Еще один поддающийся
прогностической оценке фактор выражается в следующем - обострение региональных конфликтов на Кавказе и в Центральной Азии, побуждая НАТО к миротворческому вмешательству,
одновременно отвечало бы устремлениям исламских радикалов ловить рыбку в мутной воде (принцип «чем хуже, тем лучше») и расширять свою зону влияния в северном и западном направлениях. Нетрадиционный характер экспансии НАТО совпал бы в этом случае с нетрадиционным характером экспансии исламского радикализма (которому пока еще неподвластны большинство стран мусульманского мира).
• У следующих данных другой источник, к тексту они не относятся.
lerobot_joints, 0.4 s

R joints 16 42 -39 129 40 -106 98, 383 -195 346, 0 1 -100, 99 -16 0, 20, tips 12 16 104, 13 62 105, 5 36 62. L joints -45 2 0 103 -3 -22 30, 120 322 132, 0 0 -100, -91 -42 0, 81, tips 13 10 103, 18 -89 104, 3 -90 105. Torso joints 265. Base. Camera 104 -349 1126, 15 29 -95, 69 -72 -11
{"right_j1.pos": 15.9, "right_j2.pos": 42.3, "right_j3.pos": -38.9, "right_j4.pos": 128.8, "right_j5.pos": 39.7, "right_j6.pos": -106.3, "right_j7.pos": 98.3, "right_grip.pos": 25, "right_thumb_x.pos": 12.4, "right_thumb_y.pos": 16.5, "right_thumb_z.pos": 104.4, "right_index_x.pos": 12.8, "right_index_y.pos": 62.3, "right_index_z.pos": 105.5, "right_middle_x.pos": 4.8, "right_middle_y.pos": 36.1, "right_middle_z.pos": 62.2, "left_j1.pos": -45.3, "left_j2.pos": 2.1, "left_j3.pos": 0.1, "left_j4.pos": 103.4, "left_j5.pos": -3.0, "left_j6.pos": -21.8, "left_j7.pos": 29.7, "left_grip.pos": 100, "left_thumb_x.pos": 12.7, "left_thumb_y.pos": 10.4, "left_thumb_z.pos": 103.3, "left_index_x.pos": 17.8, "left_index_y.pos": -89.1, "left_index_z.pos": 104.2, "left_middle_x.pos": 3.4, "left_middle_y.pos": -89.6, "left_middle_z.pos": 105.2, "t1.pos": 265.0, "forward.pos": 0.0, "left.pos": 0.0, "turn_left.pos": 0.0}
Какая роль в этой ситуации была бы отведена России? До сих пор она рассматривалась Западом скорее как бастион против исламской угрозы с юга, чем полигон конфронтации Север-Юг. Однако не исключен соблазн столкнуть лбами посткоммунизм и ислам, чтобы взаимное ослабление этих двух сил облегчило установление гегемонии Запада в качестве «третьей силы» на евразийских просторах.
В таком случае принцип стабильности и безопасности
существующего миропорядка,
устраивавший Запад даже пред лицом противостояния с таким могучим соперником, как Советский Союз во главе десятка стран-сателлитов, во имя собственного экономического
благополучия и верховенства, столкнется с принципом нестабильности,
исповедуемым всеми радикальными антизападными государствами и силами в мире. Это была бы самая фундаментальная измена Запада самому себе со времен умиротворения нацизма, этого кратковременного наваждения, обернувшегося самой кровавой войной в истории человечества. Говоря более конкретно о НАТО, это была бы измена всей программе ПИМ, которая своей главной целью провозглашает обеспечение и распространение основных свобод.
С этой точки зрения проблема геополитической стратегии Запада в Евразии, особенно включая вариант дальнейшего расширения НАТО, - это в известной степени проблема борьбы Запада с самим собой. До сих пор Запад
стремился быть модернизационным эталоном для большей части остального мира и в немалой степени был им, преподнося человечеству уроки достаточно успешной экономической, социальной и политической интеграции. Отказ от ставки на стабильность и безопасность грозил бы изменением всей атлантической цивилизационной
парадигмы. Это поставило бы Запад перед страшной дилеммой: либо превратиться в коллективного диктатора, исторически обреченного, ибо нет вечных диктатур; либо ввергнуть мир в хаос непрекращающихся международных
конфликтов на грани балансирования между конвенциональной и ядерной войнами.
Здравый смысл говорит, что этого не будет. Однако крайне важно, чтобы все возможные маршруты и перспективы движения «восточного экспресса» НАТО в евразийском пространстве намечались (если они будут намечаться), во-первых, с учетом интересов государств этого пространства и прежде всего России как крупнейшей страны в нем; во-вторых, исходя из непреложного императива минимизации нестабильности.